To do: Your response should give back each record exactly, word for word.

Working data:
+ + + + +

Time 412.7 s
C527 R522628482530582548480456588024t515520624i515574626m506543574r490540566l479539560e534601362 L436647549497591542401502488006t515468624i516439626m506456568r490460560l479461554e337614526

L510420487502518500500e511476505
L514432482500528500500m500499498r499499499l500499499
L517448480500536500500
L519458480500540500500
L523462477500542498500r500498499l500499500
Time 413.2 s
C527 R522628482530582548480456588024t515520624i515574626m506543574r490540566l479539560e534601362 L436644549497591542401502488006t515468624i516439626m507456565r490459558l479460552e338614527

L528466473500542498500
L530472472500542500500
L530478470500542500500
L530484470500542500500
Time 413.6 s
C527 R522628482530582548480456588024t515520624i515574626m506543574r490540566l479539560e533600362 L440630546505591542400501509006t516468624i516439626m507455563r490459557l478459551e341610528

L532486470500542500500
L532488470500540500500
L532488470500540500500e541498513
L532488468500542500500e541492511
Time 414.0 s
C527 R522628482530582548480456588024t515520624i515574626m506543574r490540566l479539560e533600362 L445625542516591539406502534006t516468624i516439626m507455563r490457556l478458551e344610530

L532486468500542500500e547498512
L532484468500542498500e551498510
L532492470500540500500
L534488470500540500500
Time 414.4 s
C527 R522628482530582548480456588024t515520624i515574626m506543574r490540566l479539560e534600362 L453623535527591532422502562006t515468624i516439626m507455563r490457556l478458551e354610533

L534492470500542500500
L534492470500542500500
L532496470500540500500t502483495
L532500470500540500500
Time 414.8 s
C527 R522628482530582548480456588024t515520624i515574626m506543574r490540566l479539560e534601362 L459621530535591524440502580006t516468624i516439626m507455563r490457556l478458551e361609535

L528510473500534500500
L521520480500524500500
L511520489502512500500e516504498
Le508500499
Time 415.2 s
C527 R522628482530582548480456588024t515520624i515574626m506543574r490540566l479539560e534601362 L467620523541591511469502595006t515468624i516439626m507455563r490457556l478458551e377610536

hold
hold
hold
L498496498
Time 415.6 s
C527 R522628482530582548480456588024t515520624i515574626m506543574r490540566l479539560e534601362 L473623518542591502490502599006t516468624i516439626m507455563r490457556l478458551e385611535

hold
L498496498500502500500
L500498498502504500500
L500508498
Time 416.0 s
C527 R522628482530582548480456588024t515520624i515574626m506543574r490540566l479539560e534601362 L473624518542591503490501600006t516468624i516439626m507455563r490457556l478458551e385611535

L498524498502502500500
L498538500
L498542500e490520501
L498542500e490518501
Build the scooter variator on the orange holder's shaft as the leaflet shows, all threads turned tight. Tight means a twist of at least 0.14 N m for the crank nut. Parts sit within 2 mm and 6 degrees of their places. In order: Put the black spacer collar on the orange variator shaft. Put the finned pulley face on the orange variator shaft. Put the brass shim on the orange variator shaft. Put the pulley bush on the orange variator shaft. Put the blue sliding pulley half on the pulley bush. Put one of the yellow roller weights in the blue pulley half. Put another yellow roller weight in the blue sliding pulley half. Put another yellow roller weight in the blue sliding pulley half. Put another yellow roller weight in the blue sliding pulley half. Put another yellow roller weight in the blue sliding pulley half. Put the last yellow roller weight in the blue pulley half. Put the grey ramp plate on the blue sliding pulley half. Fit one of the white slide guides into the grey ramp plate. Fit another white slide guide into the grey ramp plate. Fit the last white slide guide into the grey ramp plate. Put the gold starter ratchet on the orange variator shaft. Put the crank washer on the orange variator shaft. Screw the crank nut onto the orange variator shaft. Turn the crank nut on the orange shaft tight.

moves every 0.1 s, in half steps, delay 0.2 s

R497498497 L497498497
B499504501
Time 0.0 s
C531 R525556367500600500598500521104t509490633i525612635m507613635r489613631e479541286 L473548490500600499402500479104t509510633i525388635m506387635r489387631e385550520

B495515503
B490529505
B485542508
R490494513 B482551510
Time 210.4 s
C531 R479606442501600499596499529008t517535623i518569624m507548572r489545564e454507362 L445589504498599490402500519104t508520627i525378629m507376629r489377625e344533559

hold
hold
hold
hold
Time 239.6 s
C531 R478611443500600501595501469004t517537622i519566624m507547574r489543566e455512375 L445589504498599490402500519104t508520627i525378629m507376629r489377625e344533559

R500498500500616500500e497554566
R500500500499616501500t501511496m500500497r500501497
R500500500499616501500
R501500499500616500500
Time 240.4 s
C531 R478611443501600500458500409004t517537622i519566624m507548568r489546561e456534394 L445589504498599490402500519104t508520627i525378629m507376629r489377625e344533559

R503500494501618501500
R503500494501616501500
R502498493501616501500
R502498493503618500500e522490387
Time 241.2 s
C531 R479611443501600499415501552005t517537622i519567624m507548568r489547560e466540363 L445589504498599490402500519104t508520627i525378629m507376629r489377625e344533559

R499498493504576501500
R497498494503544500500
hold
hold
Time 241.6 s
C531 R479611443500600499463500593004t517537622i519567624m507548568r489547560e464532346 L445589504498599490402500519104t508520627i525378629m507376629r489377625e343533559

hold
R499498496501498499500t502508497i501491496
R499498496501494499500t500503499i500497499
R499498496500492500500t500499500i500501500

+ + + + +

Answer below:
Time 412.7 s
C527 R522628482530582548480456588024t515520624i515574626m506543574r490540566l479539560e534601362 L436647549497591542401502488006t515468624i516439626m506456568r490460560l479461554e337614526

L510420487502518500500e511476505
L514432482500528500500m500499498r499499499l500499499
L517448480500536500500
L519458480500540500500
L523462477500542498500r500498499l500499500
Time 413.2 s
C527 R522628482530582548480456588024t515520624i515574626m506543574r490540566l479539560e534601362 L436644549497591542401502488006t515468624i516439626m507456565r490459558l479460552e338614527

L528466473500542498500
L530472472500542500500
L530478470500542500500
L530484470500542500500
Time 413.6 s
C527 R522628482530582548480456588024t515520624i515574626m506543574r490540566l479539560e533600362 L440630546505591542400501509006t516468624i516439626m507455563r490459557l478459551e341610528

L532486470500542500500
L532488470500540500500
L532488470500540500500e541498513
L532488468500542500500e541492511
Time 414.0 s
C527 R522628482530582548480456588024t515520624i515574626m506543574r490540566l479539560e533600362 L445625542516591539406502534006t516468624i516439626m507455563r490457556l478458551e344610530

L532486468500542500500e547498512
L532484468500542498500e551498510
L532492470500540500500
L534488470500540500500
Time 414.4 s
C527 R522628482530582548480456588024t515520624i515574626m506543574r490540566l479539560e534600362 L453623535527591532422502562006t515468624i516439626m507455563r490457556l478458551e354610533

L534492470500542500500
L534492470500542500500
L532496470500540500500t502483495
L532500470500540500500
Time 414.8 s
C527 R522628482530582548480456588024t515520624i515574626m506543574r490540566l479539560e534601362 L459621530535591524440502580006t516468624i516439626m507455563r490457556l478458551e361609535

L528510473500534500500
L521520480500524500500
L511520489502512500500e516504498
Le508500499
Time 415.2 s
C527 R522628482530582548480456588024t515520624i515574626m506543574r490540566l479539560e534601362 L467620523541591511469502595006t515468624i516439626m507455563r490457556l478458551e377610536

hold
hold
hold
L498496498
Time 415.6 s
C527 R522628482530582548480456588024t515520624i515574626m506543574r490540566l479539560e534601362 L473623518542591502490502599006t516468624i516439626m507455563r490457556l478458551e385611535

hold
L498496498500502500500
L500498498502504500500
L500508498
Time 416.0 s
C527 R522628482530582548480456588024t515520624i515574626m506543574r490540566l479539560e534601362 L473624518542591503490501600006t516468624i516439626m507455563r490457556l478458551e385611535

L498524498502502500500
L498538500
L498542500e490520501
L498542500e490518501
Build the scooter variator on the orange holder's shaft as the leaflet shows, all threads turned tight. Tight means a twist of at least 0.14 N m for the crank nut. Parts sit within 2 mm and 6 degrees of their places. In order: Put the black spacer collar on the orange variator shaft. Put the finned pulley face on the orange variator shaft. Put the brass shim on the orange variator shaft. Put the pulley bush on the orange variator shaft. Put the blue sliding pulley half on the pulley bush. Put one of the yellow roller weights in the blue pulley half. Put another yellow roller weight in the blue sliding pulley half. Put another yellow roller weight in the blue sliding pulley half. Put another yellow roller weight in the blue sliding pulley half. Put another yellow roller weight in the blue sliding pulley half. Put the last yellow roller weight in the blue pulley half. Put the grey ramp plate on the blue sliding pulley half. Fit one of the white slide guides into the grey ramp plate. Fit another white slide guide into the grey ramp plate. Fit the last white slide guide into the grey ramp plate. Put the gold starter ratchet on the orange variator shaft. Put the crank washer on the orange variator shaft. Screw the crank nut onto the orange variator shaft. Turn the crank nut on the orange shaft tight.

moves every 0.1 s, in half steps, delay 0.2 s

R497498497 L497498497
B499504501
Time 0.0 s
C531 R525556367500600500598500521104t509490633i525612635m507613635r489613631e479541286 L473548490500600499402500479104t509510633i525388635m506387635r489387631e385550520

B495515503
B490529505
B485542508
R490494513 B482551510
Time 210.4 s
C531 R479606442501600499596499529008t517535623i518569624m507548572r489545564e454507362 L445589504498599490402500519104t508520627i525378629m507376629r489377625e344533559

hold
hold
hold
hold
Time 239.6 s
C531 R478611443500600501595501469004t517537622i519566624m507547574r489543566e455512375 L445589504498599490402500519104t508520627i525378629m507376629r489377625e344533559

R500498500500616500500e497554566
R500500500499616501500t501511496m500500497r500501497
R500500500499616501500
R501500499500616500500
Time 240.4 s
C531 R478611443501600500458500409004t517537622i519566624m507548568r489546561e456534394 L445589504498599490402500519104t508520627i525378629m507376629r489377625e344533559

R503500494501618501500
R503500494501616501500
R502498493501616501500
R502498493503618500500e522490387
Time 241.2 s
C531 R479611443501600499415501552005t517537622i519567624m507548568r489547560e466540363 L445589504498599490402500519104t508520627i525378629m507376629r489377625e344533559

R499498493504576501500
R497498494503544500500
hold
hold
Time 241.6 s
C531 R479611443500600499463500593004t517537622i519567624m507548568r489547560e464532346 L445589504498599490402500519104t508520627i525378629m507376629r489377625e343533559

hold
R499498496501498499500t502508497i501491496
R499498496501494499500t500503499i500497499
R499498496500492500500t500499500i500501500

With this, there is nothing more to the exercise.